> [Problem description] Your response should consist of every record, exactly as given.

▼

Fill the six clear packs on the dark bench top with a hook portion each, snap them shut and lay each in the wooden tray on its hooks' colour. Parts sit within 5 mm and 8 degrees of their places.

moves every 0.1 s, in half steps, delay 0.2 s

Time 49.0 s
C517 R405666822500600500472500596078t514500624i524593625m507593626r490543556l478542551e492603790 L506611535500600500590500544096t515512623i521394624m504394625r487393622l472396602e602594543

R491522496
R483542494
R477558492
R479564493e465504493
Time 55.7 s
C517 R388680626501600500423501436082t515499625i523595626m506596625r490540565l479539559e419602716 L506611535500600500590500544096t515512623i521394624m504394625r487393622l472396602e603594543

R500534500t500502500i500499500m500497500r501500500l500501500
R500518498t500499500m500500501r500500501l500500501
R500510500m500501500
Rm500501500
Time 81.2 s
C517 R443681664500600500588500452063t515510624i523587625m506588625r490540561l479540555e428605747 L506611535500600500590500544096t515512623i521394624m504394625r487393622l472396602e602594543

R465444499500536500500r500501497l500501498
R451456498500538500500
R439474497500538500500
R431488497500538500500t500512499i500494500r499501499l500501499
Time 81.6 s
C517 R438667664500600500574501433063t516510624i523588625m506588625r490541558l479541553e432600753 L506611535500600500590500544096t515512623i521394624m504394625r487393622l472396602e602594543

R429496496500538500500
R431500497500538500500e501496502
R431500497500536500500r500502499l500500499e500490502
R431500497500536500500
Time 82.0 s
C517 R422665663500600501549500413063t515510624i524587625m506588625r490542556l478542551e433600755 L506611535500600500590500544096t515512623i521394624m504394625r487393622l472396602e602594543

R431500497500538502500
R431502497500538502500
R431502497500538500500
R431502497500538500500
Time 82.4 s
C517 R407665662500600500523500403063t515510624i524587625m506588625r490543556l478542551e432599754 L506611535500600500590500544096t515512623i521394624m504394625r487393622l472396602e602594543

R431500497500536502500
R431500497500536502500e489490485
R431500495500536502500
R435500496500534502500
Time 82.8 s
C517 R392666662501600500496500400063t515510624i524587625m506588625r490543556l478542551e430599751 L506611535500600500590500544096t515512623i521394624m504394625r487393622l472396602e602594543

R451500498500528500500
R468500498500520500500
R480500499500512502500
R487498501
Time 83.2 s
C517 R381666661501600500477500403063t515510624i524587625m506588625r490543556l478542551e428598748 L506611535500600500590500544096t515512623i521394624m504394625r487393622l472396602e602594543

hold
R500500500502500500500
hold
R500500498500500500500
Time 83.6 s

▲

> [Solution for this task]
Fill the six clear packs on the dark bench top with a hook portion each, snap them shut and lay each in the wooden tray on its hooks' colour. Parts sit within 5 mm and 8 degrees of their places.

moves every 0.1 s, in half steps, delay 0.2 s

Time 49.0 s
C517 R405666822500600500472500596078t514500624i524593625m507593626r490543556l478542551e492603790 L506611535500600500590500544096t515512623i521394624m504394625r487393622l472396602e602594543

R491522496
R483542494
R477558492
R479564493e465504493
Time 55.7 s
C517 R388680626501600500423501436082t515499625i523595626m506596625r490540565l479539559e419602716 L506611535500600500590500544096t515512623i521394624m504394625r487393622l472396602e603594543

R500534500t500502500i500499500m500497500r501500500l500501500
R500518498t500499500m500500501r500500501l500500501
R500510500m500501500
Rm500501500
Time 81.2 s
C517 R443681664500600500588500452063t515510624i523587625m506588625r490540561l479540555e428605747 L506611535500600500590500544096t515512623i521394624m504394625r487393622l472396602e602594543

R465444499500536500500r500501497l500501498
R451456498500538500500
R439474497500538500500
R431488497500538500500t500512499i500494500r499501499l500501499
Time 81.6 s
C517 R438667664500600500574501433063t516510624i523588625m506588625r490541558l479541553e432600753 L506611535500600500590500544096t515512623i521394624m504394625r487393622l472396602e602594543

R429496496500538500500
R431500497500538500500e501496502
R431500497500536500500r500502499l500500499e500490502
R431500497500536500500
Time 82.0 s
C517 R422665663500600501549500413063t515510624i524587625m506588625r490542556l478542551e433600755 L506611535500600500590500544096t515512623i521394624m504394625r487393622l472396602e602594543

R431500497500538502500
R431502497500538502500
R431502497500538500500
R431502497500538500500
Time 82.4 s
C517 R407665662500600500523500403063t515510624i524587625m506588625r490543556l478542551e432599754 L506611535500600500590500544096t515512623i521394624m504394625r487393622l472396602e602594543

R431500497500536502500
R431500497500536502500e489490485
R431500495500536502500
R435500496500534502500
Time 82.8 s
C517 R392666662501600500496500400063t515510624i524587625m506588625r490543556l478542551e430599751 L506611535500600500590500544096t515512623i521394624m504394625r487393622l472396602e602594543

R451500498500528500500
R468500498500520500500
R480500499500512502500
R487498501
Time 83.2 s
C517 R381666661501600500477500403063t515510624i524587625m506588625r490543556l478542551e428598748 L506611535500600500590500544096t515512623i521394624m504394625r487393622l472396602e602594543

hold
R500500500502500500500
hold
R500500498500500500500
Time 83.6 s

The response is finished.